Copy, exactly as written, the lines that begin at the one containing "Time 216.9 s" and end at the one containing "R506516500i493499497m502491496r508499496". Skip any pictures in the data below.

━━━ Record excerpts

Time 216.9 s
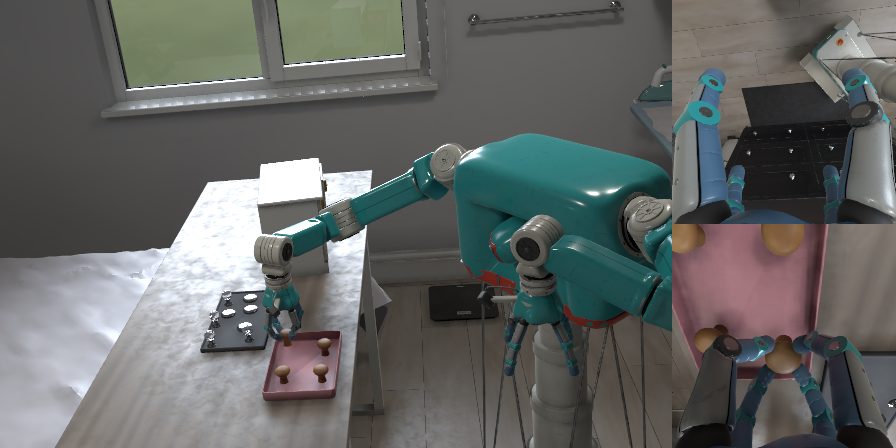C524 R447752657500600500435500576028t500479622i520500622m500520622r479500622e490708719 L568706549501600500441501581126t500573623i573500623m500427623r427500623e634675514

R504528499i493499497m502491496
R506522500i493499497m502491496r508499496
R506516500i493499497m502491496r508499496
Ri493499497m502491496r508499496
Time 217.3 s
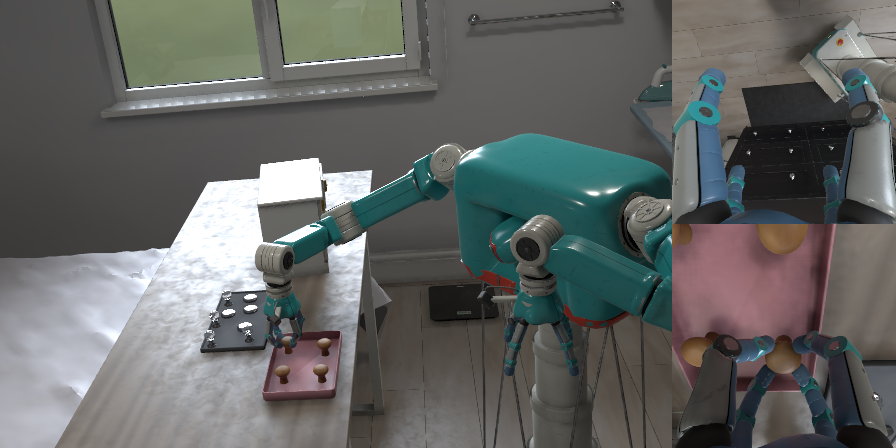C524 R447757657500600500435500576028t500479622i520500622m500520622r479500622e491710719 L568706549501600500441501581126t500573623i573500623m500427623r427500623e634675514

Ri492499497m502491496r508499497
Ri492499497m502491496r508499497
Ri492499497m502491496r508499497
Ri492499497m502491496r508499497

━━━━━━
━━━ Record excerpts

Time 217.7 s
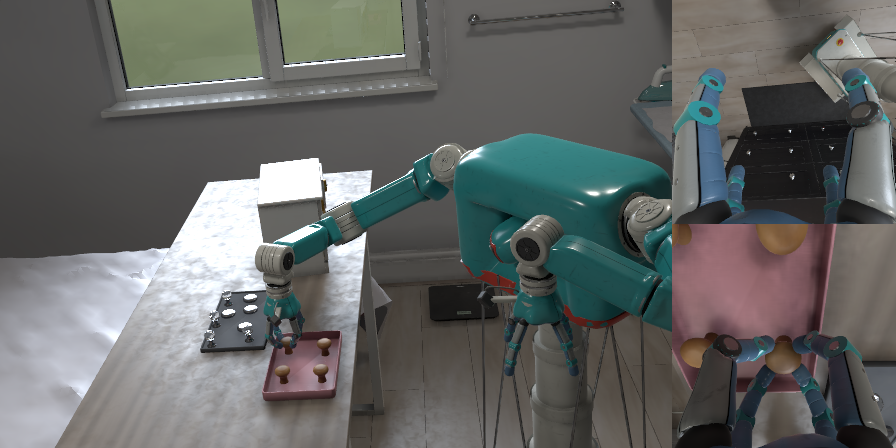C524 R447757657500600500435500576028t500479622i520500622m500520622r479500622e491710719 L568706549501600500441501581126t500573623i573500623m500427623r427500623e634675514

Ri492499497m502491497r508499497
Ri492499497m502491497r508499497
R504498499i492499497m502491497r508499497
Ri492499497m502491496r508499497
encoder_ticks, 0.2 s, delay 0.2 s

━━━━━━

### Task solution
Time 216.9 s
C524 R447752657500600500435500576028t500479622i520500622m500520622r479500622e490708719 L568706549501600500441501581126t500573623i573500623m500427623r427500623e634675514

R504528499i493499497m502491496
R506522500i493499497m502491496r508499496
R506516500i493499497m502491496r508499496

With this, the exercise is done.